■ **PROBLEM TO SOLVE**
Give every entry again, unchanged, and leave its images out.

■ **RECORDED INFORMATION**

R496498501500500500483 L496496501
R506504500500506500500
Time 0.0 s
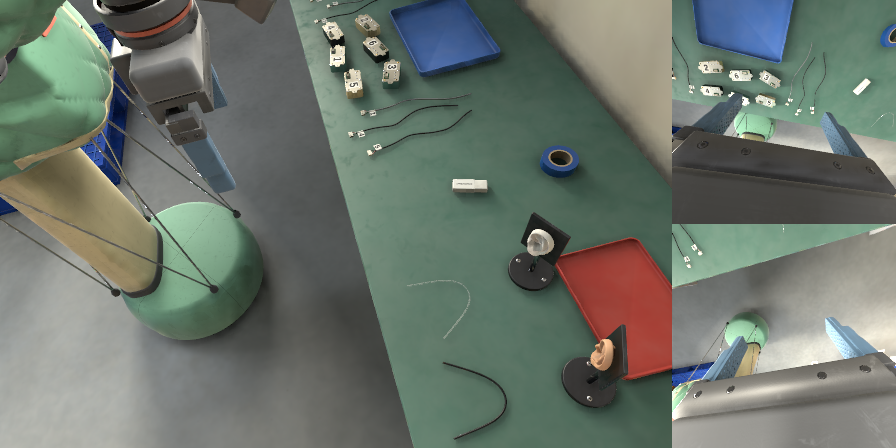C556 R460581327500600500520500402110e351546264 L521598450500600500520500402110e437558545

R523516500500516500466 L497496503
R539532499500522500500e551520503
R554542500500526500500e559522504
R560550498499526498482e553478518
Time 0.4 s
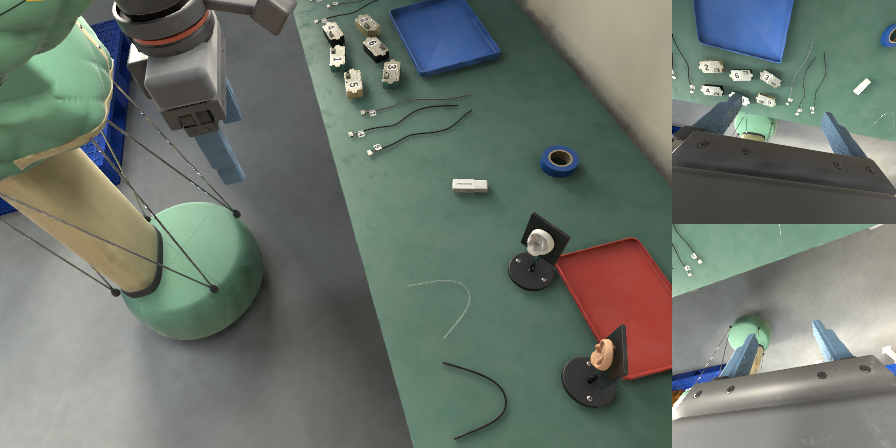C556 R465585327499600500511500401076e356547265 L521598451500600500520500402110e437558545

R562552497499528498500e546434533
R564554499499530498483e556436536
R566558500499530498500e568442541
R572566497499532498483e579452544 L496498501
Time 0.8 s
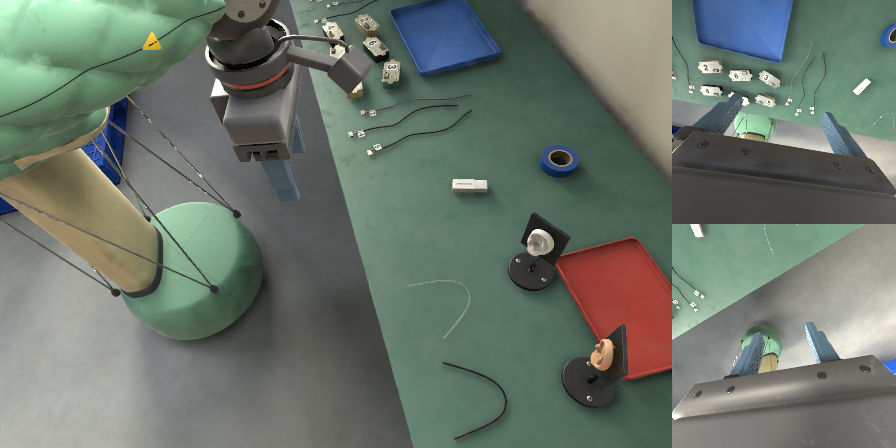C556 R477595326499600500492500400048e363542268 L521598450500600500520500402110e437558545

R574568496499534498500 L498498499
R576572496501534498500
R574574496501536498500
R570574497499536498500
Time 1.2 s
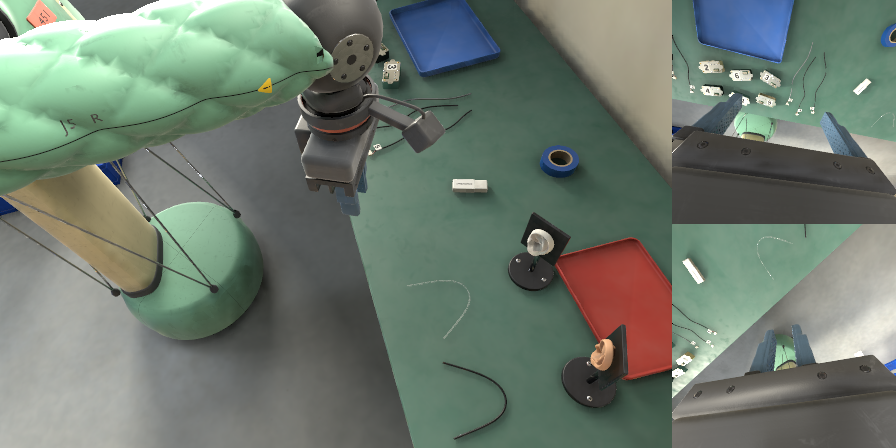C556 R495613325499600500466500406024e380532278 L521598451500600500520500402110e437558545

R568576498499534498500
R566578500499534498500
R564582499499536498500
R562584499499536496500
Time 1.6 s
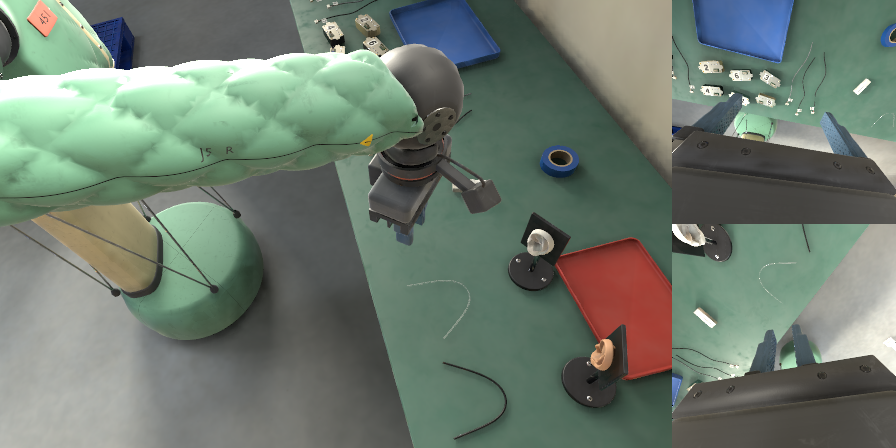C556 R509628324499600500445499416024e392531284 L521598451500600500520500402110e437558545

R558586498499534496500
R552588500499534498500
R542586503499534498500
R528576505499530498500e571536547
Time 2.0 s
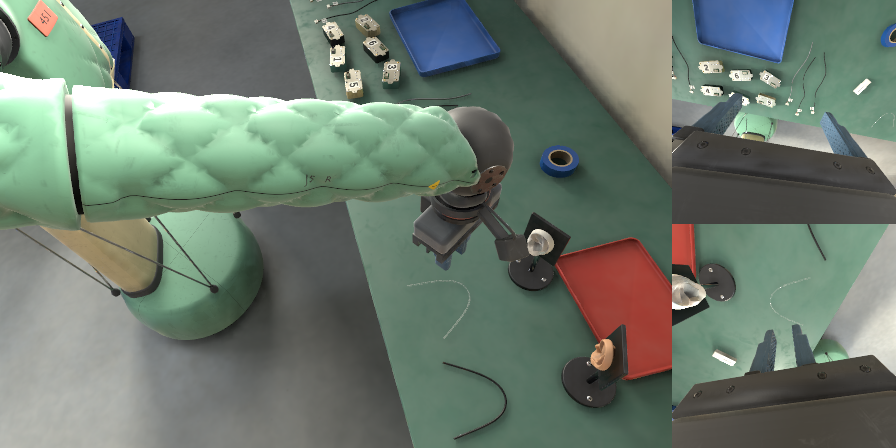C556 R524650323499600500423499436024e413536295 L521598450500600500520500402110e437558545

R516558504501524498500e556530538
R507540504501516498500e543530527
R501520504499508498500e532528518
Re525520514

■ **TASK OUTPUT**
R496498501500500500483 L496496501
R506504500500506500500
Time 0.0 s
C556 R460581327500600500520500402110e351546264 L521598450500600500520500402110e437558545

R523516500500516500466 L497496503
R539532499500522500500e551520503
R554542500500526500500e559522504
R560550498499526498482e553478518
Time 0.4 s
C556 R465585327499600500511500401076e356547265 L521598451500600500520500402110e437558545

R562552497499528498500e546434533
R564554499499530498483e556436536
R566558500499530498500e568442541
R572566497499532498483e579452544 L496498501
Time 0.8 s
C556 R477595326499600500492500400048e363542268 L521598450500600500520500402110e437558545

R574568496499534498500 L498498499
R576572496501534498500
R574574496501536498500
R570574497499536498500
Time 1.2 s
C556 R495613325499600500466500406024e380532278 L521598451500600500520500402110e437558545

R568576498499534498500
R566578500499534498500
R564582499499536498500
R562584499499536496500
Time 1.6 s
C556 R509628324499600500445499416024e392531284 L521598451500600500520500402110e437558545

R558586498499534496500
R552588500499534498500
R542586503499534498500
R528576505499530498500e571536547
Time 2.0 s
C556 R524650323499600500423499436024e413536295 L521598450500600500520500402110e437558545

R516558504501524498500e556530538
R507540504501516498500e543530527
R501520504499508498500e532528518
Re525520514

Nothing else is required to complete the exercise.